Defendant in reply argues that the failure to promise her the specific one-third interest is fatal to her claims, because Decedent’s offer was not “sufficiently definite” that “the performance promised is reasonably certain.” (Reply at pp. 11–12, quoting Weddington Productions, Inc. v. Flick (1998) 60 Cal.App.4th 793, 811.)

This argument, however, is contradicted by applicable authority. In Byrne v. Laura (1997) 52 Cal.App.4th 1054, the court found enforceable an oral agreement between unmarried cohabitants in which one party promised the other “many times . . . that he would take care of her for the rest of her life in exchange for her services as a homemaker,” and that “she did not have to worry because he would take care of her and she would ‘have a roof over [her] head.’” (Id. at p. 1060.) When the estate of the promisor argued that these promises were “too uncertain,” the court held as follows:

[T]he modern trend of the law favors carrying out the parties' intention through the enforcement of contracts and disfavors holding them unenforceable because of uncertainty. Marvin endorsed “a policy based upon the fulfillment of the reasonable expectations of the parties to a nonmarital relationship.” (Marvin v. Marvin, supra, 18 Cal.3d at p. 684, 134 Cal.Rptr. 815, 557 P.2d 106.) If Flo's evidence is credited, as it must be for purposes of summary adjudication, then it is certain that Skip expected to provide for Flo's support. Denial of that expectation as a matter of law would be contrary to the policy enunciated in Marvin. Moreover, as Flo observes, her understandings with Skip were no more uncertain than the “general and nonspecific” Marvin agreement which was enforced in Alderson v. Alderson (1986) 180 Cal.App.3d 450, 463, 225 Cal.Rptr. 610, where “[t]he parties never bothered to actually spell out the terms of their agreement or the consideration therefor.”
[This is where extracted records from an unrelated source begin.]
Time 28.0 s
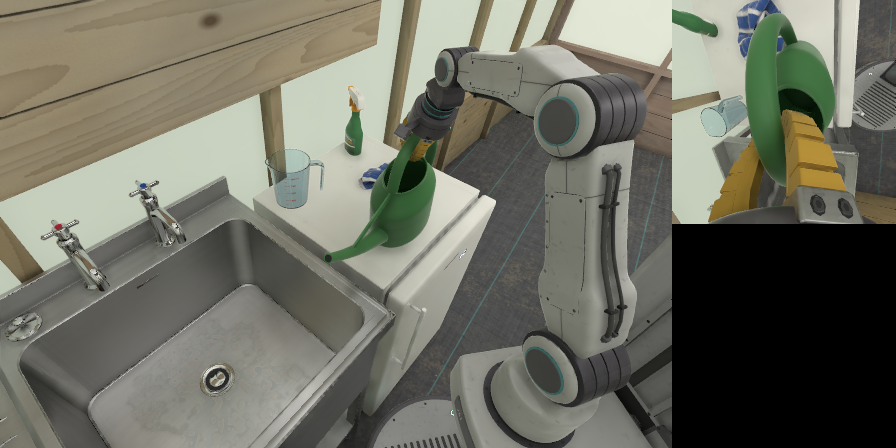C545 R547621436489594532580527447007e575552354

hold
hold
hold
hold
(Id. at p. 1065–1066, some internal citations and quotation marks omitted.)[1] Where there is uncertainty as to the “precise act to be done,” such uncertainty “may be resolved in light of extrinsic evidence.” (Id. at p. 1066; see also Blackburn v. Charnley (2004) 117 Cal.App.4th 758, 767 [holding that real estate purchasers could use extrinsic evidence to support claim for specific performance of purchase contract that lacked a legal description of the property].)
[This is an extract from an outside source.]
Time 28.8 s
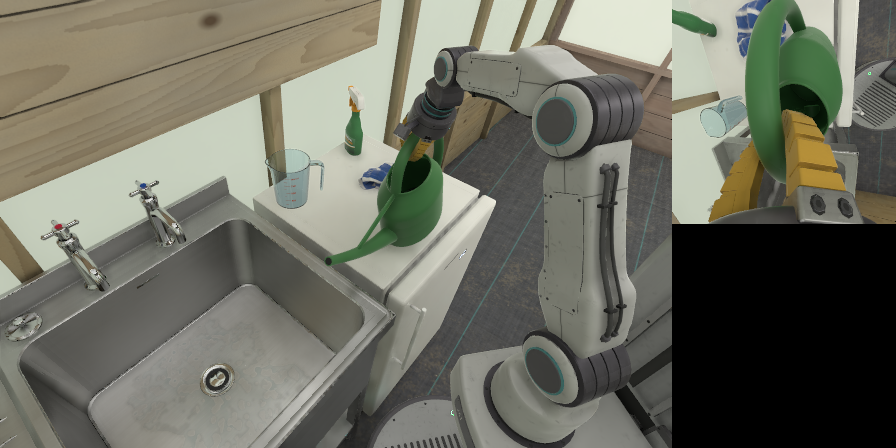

Here, Plaintiff testifies that Decedent promised her an interest in the property. (Farr Decl. ¶ 41.) This is consistent with her deposition testimony, in which she stated that Decedent promised her “part of the house for me and his pension plan.” (Motion Exh. A at p. 88.) Although Decedent did not specify to her the precise division of the property to be made, Plaintiff testifies that she understood that it would have to account for the interests that Decedent’s children had in the property (Farr Decl. ¶ 41), and presents evidence that Decedent conveyed the same understanding to others. (Panahpour Decl. ¶ 10; Abruzze Decl. ¶ 8.) While these statements to third parties do not constitute an offer to Plaintiff, they may constitute extrinsic evidence corroborating the understanding of the parties when the promises were made. (Byrne, supra, 52 Cal.App.4th at p. 1066.)

The motion is therefore DENIED.



[1] The decision in Alderson v. Alderson (1986) 180 Cal.app.3d 450, involved an implied partnership between a cohabitating couple wherein the woman’s consideration for an equal share in properties acquired during their union was to do “whatever a wife does,” in addition to myriad other things. (Id. at p. 462.)